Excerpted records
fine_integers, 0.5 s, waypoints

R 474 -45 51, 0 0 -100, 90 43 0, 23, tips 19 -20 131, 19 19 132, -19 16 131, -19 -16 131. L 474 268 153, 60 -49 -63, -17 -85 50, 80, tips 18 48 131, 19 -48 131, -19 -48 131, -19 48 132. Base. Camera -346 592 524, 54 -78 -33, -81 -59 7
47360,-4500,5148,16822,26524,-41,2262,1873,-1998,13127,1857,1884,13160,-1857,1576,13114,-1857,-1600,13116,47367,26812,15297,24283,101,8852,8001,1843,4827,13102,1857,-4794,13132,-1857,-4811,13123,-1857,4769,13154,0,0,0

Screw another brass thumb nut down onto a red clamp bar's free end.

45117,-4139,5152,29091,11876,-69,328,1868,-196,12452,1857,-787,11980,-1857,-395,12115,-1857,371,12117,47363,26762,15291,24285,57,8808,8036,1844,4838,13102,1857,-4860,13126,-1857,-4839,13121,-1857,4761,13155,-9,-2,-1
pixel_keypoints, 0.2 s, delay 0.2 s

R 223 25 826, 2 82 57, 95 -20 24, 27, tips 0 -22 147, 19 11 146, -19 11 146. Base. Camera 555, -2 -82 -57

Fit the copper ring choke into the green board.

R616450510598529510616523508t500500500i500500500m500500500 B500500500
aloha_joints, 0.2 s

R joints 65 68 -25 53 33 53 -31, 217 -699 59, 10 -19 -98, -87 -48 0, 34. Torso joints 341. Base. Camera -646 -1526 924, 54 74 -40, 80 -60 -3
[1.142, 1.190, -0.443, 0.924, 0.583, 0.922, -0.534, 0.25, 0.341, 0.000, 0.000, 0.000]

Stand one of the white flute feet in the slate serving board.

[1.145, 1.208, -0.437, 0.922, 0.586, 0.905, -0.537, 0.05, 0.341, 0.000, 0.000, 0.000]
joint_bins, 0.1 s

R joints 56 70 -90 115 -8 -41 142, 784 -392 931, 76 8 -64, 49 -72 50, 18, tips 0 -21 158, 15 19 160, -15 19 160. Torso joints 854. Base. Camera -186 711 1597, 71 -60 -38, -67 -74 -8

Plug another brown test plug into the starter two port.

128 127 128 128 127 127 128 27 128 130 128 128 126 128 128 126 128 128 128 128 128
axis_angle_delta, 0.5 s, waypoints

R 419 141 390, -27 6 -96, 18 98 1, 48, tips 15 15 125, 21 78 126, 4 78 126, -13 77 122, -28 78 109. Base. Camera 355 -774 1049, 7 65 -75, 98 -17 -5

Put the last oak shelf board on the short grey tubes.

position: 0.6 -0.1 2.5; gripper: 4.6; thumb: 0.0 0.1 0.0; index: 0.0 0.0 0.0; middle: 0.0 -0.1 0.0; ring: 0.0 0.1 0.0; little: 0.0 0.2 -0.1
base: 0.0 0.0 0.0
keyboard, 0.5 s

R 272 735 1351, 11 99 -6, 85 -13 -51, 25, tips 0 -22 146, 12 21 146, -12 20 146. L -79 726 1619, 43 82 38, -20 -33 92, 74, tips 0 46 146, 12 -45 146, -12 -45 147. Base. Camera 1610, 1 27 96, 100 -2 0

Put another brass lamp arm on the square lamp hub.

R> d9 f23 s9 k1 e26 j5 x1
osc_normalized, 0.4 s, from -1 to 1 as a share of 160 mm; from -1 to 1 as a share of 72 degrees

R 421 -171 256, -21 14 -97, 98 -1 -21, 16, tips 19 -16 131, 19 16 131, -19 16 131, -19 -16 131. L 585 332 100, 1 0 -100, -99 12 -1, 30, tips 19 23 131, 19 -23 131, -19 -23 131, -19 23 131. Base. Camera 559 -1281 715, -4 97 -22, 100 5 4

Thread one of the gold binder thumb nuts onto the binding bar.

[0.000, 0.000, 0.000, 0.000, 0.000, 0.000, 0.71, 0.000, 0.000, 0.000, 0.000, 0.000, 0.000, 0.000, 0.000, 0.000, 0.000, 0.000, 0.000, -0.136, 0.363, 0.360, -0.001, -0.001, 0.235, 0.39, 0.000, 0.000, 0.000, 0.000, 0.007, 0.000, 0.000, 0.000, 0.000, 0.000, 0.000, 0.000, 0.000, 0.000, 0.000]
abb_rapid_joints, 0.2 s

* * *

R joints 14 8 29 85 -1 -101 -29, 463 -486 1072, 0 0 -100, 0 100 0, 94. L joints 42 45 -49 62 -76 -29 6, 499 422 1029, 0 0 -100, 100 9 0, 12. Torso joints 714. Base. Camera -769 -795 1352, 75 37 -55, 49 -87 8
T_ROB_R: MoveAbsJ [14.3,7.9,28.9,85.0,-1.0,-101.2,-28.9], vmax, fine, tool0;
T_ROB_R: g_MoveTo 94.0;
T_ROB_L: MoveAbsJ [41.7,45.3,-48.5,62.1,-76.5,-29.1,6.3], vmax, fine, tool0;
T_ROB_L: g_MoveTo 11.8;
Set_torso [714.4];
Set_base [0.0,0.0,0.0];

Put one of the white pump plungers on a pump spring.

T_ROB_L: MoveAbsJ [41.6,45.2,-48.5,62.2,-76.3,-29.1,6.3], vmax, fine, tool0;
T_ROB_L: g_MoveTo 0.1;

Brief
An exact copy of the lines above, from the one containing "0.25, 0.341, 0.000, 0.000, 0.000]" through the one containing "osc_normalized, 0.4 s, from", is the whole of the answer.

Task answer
[1.142, 1.190, -0.443, 0.924, 0.583, 0.922, -0.534, 0.25, 0.341, 0.000, 0.000, 0.000]

Stand one of the white flute feet in the slate serving board.

[1.145, 1.208, -0.437, 0.922, 0.586, 0.905, -0.537, 0.05, 0.341, 0.000, 0.000, 0.000]
joint_bins, 0.1 s

R joints 56 70 -90 115 -8 -41 142, 784 -392 931, 76 8 -64, 49 -72 50, 18, tips 0 -21 158, 15 19 160, -15 19 160. Torso joints 854. Base. Camera -186 711 1597, 71 -60 -38, -67 -74 -8

Plug another brown test plug into the starter two port.

128 127 128 128 127 127 128 27 128 130 128 128 126 128 128 126 128 128 128 128 128
axis_angle_delta, 0.5 s, waypoints

R 419 141 390, -27 6 -96, 18 98 1, 48, tips 15 15 125, 21 78 126, 4 78 126, -13 77 122, -28 78 109. Base. Camera 355 -774 1049, 7 65 -75, 98 -17 -5

Put the last oak shelf board on the short grey tubes.

position: 0.6 -0.1 2.5; gripper: 4.6; thumb: 0.0 0.1 0.0; index: 0.0 0.0 0.0; middle: 0.0 -0.1 0.0; ring: 0.0 0.1 0.0; little: 0.0 0.2 -0.1
base: 0.0 0.0 0.0
keyboard, 0.5 s

R 272 735 1351, 11 99 -6, 85 -13 -51, 25, tips 0 -22 146, 12 21 146, -12 20 146. L -79 726 1619, 43 82 38, -20 -33 92, 74, tips 0 46 146, 12 -45 146, -12 -45 147. Base. Camera 1610, 1 27 96, 100 -2 0

Put another brass lamp arm on the square lamp hub.

R> d9 f23 s9 k1 e26 j5 x1
osc_normalized, 0.4 s, from -1 to 1 as a share of 160 mm; from -1 to 1 as a share of 72 degrees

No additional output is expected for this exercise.